Recently, a radio show host from within the Parkinson’s community invited me to take up a regular weekly slot on his radio show. I was touched that he would ask me to write and present for a segment of his show.  He has a charming personality as a radio presenter and his music playlist is right up my street, so to speak.  In wanting to show my support for the great work he and the radio station do for people with Parkinson’s, I agreed to take up his offer.  I hope to do him proud.  My first broadcast was made several weeks back and was well received and now I have become a regular weekly contributor.

    This opportunity has been a complete surprise to me and I am enjoying it.  Behind the scenes, I spend time developing the script for the show.  I am qualified in writing for radio.  This advantage is a confidence booster.  That said, behind the scenes I can still feel a degree of anxiety at participating in something so public.  Once written, I then pre-record my segment for the show.  I am not sure that a role in the public eye is for me, though I am happy be the writer.

    I am familiar with high profile work.  My dad was very much in the public eye due to his work in the world of film and television production.  He was a stunt-man, stunt choreographer and he sometimes acted, too.  From as early as I can recall, the studios at Pinewood, Shepperton and Ealing were my second home.  Not only did I watch my dad perform in a vast number of iconic film and television productions of the late twentieth century, but I was often also thrust in front of a camera to be an extra, myself.  I didn’t share my dad’s comfort at being in such a public position, however.  I suspect that my strength lies ‘behind the scenes’.

    Don’t get me wrong.  I adored every second watching the actors and crew ply their craft, but I, instead, longed to be a writer of such productions; away from the viewing public.  As I hit my early teens, my dad and I would have major arguments about me doing many of the things he aspired for me to, in the film and television world.  He tried to open many doors for me, but I shied away.  Part of that was just teenage rebellion against my dad but a lot was a reaction to being put into the spotlight.

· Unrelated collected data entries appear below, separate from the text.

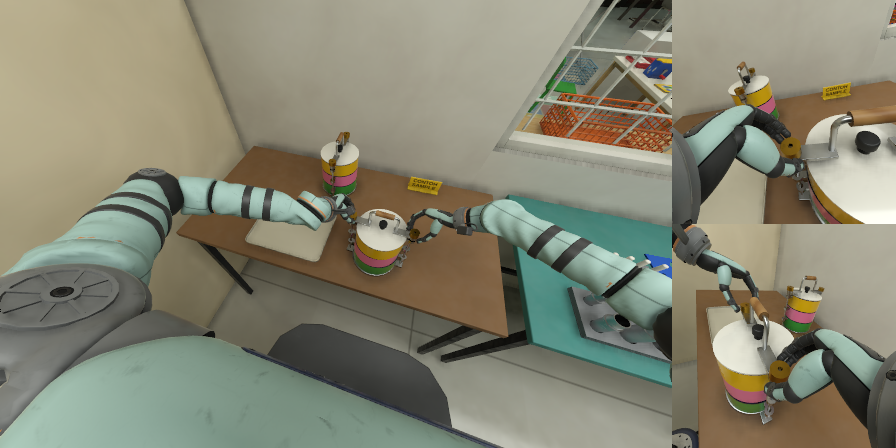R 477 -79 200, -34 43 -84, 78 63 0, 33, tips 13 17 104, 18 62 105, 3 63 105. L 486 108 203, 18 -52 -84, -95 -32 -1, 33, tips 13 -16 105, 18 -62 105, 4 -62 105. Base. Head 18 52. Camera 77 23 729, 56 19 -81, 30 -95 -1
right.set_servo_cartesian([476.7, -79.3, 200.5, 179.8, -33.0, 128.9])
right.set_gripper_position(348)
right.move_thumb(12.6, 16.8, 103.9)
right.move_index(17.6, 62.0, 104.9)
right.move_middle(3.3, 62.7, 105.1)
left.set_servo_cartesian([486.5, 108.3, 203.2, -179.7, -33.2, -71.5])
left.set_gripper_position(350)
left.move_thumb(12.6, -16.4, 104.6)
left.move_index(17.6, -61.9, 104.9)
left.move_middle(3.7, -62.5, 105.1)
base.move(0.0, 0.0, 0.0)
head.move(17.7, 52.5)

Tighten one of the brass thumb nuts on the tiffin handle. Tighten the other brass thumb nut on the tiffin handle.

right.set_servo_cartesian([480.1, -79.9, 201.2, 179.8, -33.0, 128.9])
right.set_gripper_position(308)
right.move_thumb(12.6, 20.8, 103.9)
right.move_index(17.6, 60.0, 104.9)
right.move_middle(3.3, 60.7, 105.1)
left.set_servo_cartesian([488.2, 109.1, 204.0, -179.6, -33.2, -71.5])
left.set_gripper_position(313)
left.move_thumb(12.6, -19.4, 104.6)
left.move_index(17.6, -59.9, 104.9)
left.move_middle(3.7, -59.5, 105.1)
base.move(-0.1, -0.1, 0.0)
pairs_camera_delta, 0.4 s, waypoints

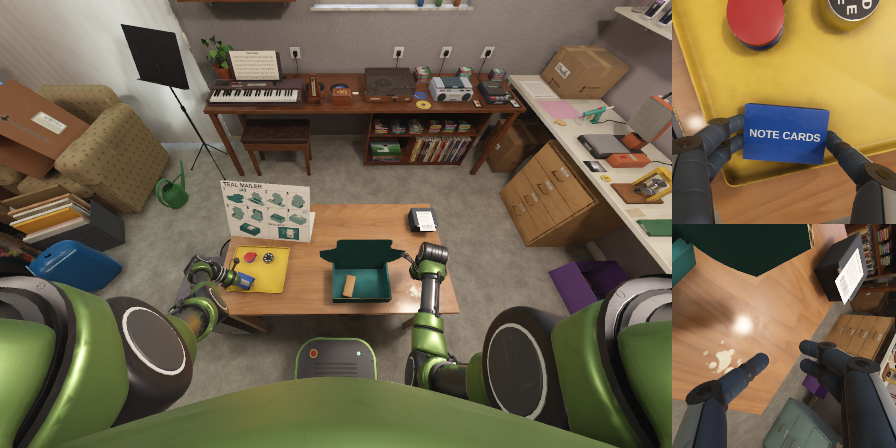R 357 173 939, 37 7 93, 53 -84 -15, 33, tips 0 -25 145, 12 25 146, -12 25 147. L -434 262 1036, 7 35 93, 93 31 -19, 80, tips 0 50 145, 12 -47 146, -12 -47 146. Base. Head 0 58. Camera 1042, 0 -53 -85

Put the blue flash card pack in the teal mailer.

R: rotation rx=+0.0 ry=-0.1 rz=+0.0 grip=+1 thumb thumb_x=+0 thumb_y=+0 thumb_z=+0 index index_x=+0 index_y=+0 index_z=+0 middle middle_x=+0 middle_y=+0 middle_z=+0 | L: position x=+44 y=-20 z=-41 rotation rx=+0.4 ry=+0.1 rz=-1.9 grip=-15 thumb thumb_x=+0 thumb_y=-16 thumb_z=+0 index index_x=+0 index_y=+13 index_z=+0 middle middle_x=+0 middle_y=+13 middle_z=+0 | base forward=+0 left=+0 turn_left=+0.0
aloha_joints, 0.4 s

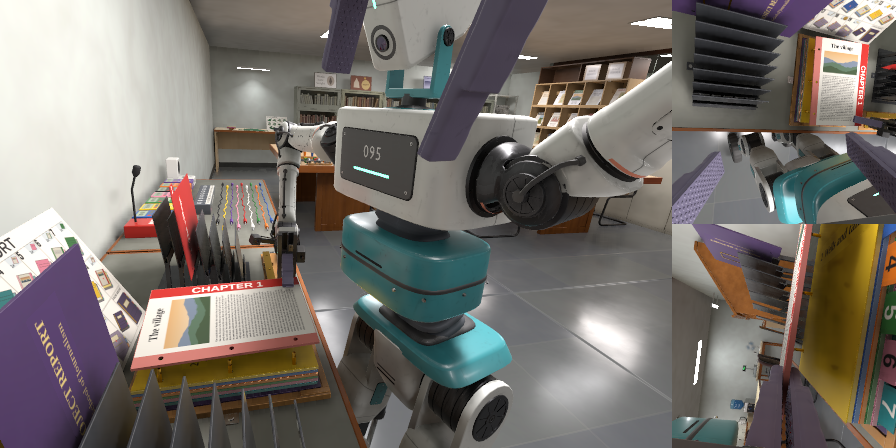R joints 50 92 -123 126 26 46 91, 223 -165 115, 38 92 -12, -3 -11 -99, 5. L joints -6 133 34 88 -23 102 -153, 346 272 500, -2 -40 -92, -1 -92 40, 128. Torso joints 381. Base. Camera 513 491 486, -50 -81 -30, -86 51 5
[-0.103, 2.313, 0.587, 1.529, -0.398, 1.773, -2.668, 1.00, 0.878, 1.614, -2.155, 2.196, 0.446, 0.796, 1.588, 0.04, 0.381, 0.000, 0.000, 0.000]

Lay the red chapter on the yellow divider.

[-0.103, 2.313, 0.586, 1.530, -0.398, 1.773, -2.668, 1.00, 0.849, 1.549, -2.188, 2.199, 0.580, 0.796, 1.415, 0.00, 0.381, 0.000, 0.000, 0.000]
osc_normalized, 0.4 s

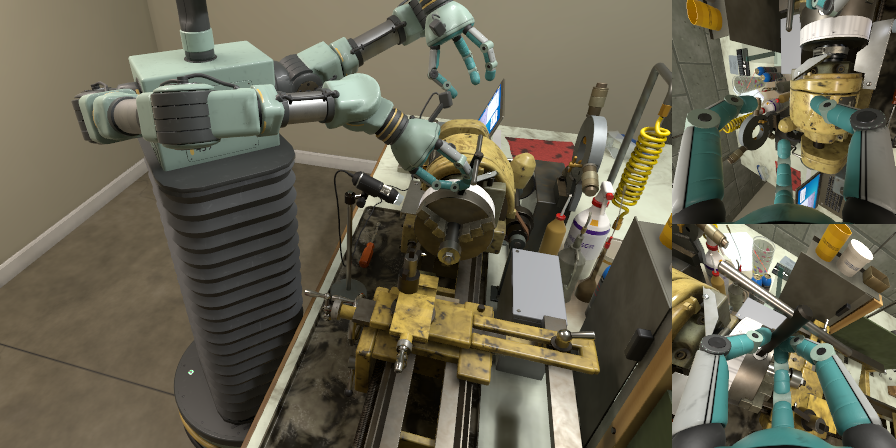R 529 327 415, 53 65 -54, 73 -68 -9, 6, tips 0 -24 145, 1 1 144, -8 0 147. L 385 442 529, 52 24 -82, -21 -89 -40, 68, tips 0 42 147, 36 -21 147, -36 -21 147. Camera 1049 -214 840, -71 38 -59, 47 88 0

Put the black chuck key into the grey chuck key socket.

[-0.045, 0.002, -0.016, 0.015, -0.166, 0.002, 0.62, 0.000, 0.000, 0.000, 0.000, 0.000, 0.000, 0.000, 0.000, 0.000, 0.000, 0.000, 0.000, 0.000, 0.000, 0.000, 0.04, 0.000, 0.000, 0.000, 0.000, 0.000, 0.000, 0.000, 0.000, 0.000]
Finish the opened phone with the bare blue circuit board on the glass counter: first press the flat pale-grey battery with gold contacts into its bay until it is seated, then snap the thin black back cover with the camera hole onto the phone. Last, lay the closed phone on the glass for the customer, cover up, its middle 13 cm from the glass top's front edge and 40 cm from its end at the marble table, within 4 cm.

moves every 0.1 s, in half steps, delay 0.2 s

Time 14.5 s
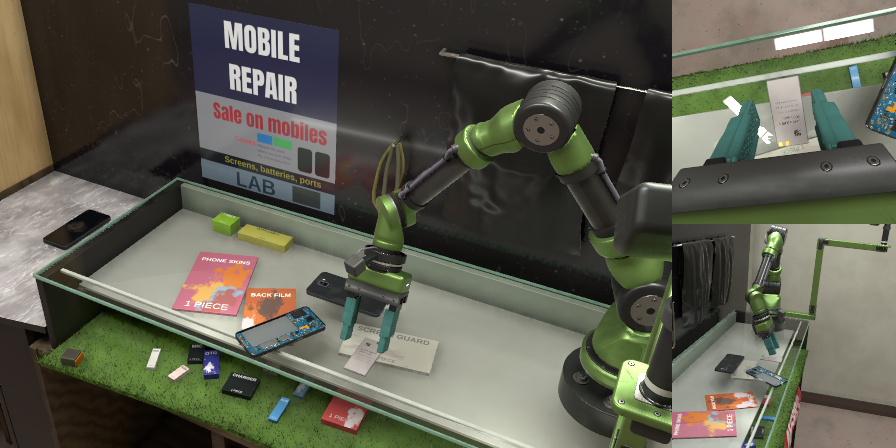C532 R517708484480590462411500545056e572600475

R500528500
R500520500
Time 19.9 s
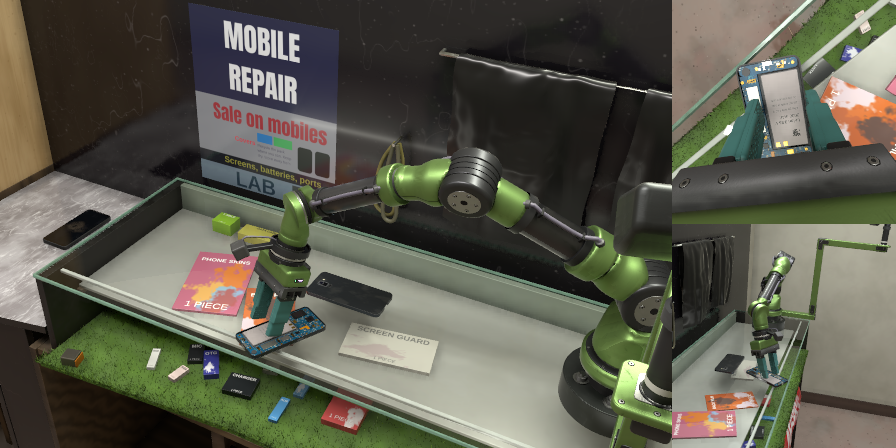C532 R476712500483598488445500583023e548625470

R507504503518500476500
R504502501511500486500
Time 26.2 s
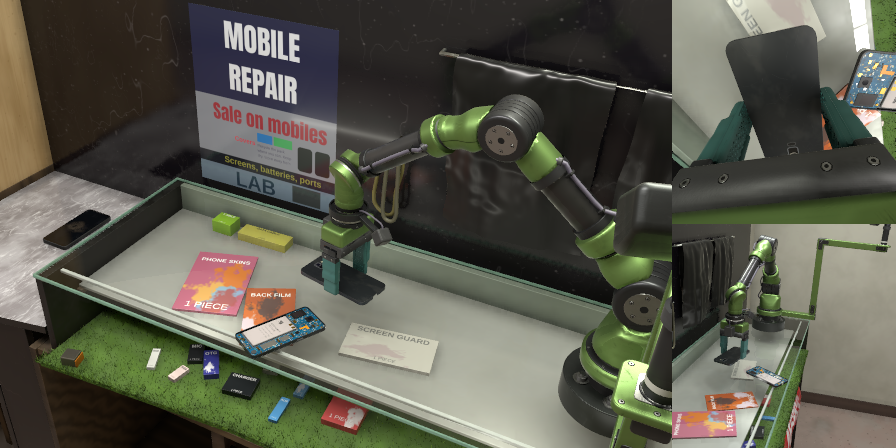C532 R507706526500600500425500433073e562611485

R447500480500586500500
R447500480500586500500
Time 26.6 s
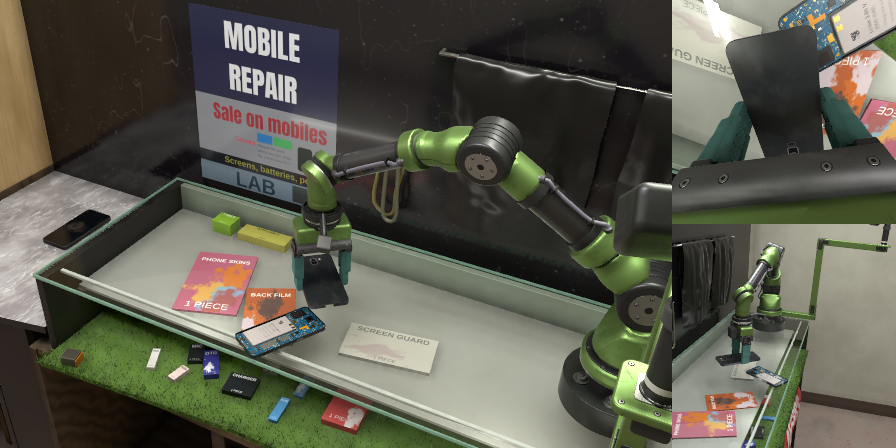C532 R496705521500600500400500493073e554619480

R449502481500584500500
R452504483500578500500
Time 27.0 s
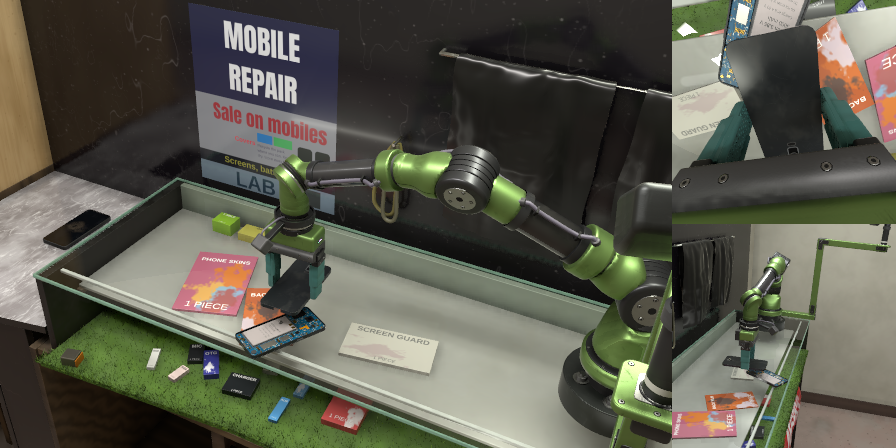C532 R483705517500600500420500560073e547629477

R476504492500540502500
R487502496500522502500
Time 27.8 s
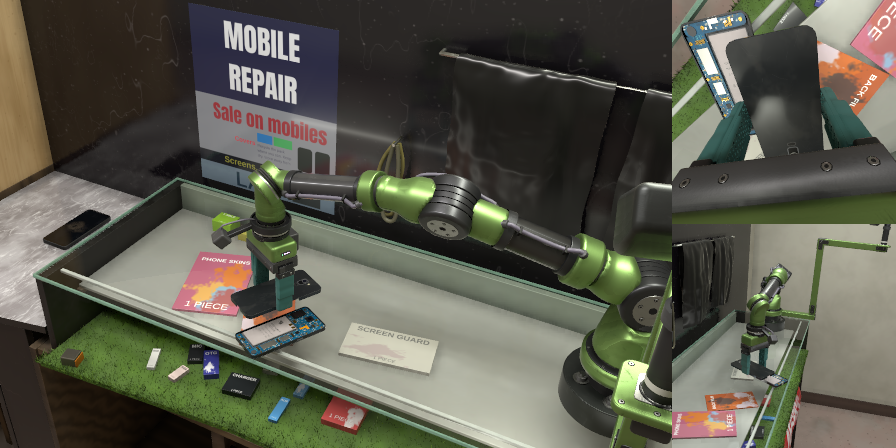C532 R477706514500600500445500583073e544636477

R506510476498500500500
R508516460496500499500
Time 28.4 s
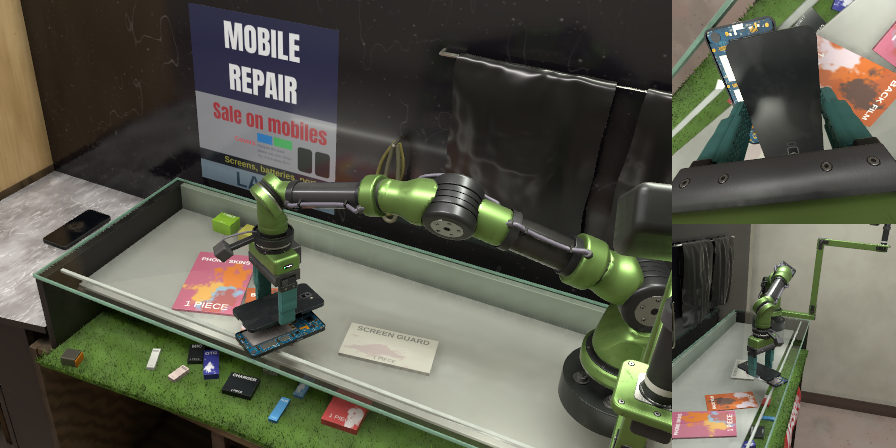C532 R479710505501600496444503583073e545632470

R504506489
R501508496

    The irony here is that I have recently published a book entitled ‘Look Inside.  My Life with Parkinson’s in Poetry’, which has a close up photo of half of my face on the cover!  Such a personally revealing book about an aspect of my life and my face now out there for all to see.  Part of me is thrilled to have completed and published this body of work, while part of me still wants to hide from any sense that this places me directly in the public eye.

    Where my writing career is concerned, I have even spent time wrangling over whether to write under my own name or under a ‘pen name‘ or ‘pseudonym.’  Again, this discomfort can be traced to this same historic origin of those days when my dad and I would battle over whether I would be walking through doorways leading to roles on stage and in film and television.  Now, I find myself a published author and a radio writer and presenter!  Isn’t it funny how things work out, sometimes?  I will likely step away from the presenting side of things very quickly, but it is a great opportunity for me to write for radio for a while.

    Fortunately, as a writer and even in presenting a small segment on a radio show, I can still maintain a somewhat discreet presence.  In fact, my family and I only listened to my first broadcast.  Since then, we just busily get on with whatever we are doing at the weekend and completely forget that my words and voice are being broadcast at all.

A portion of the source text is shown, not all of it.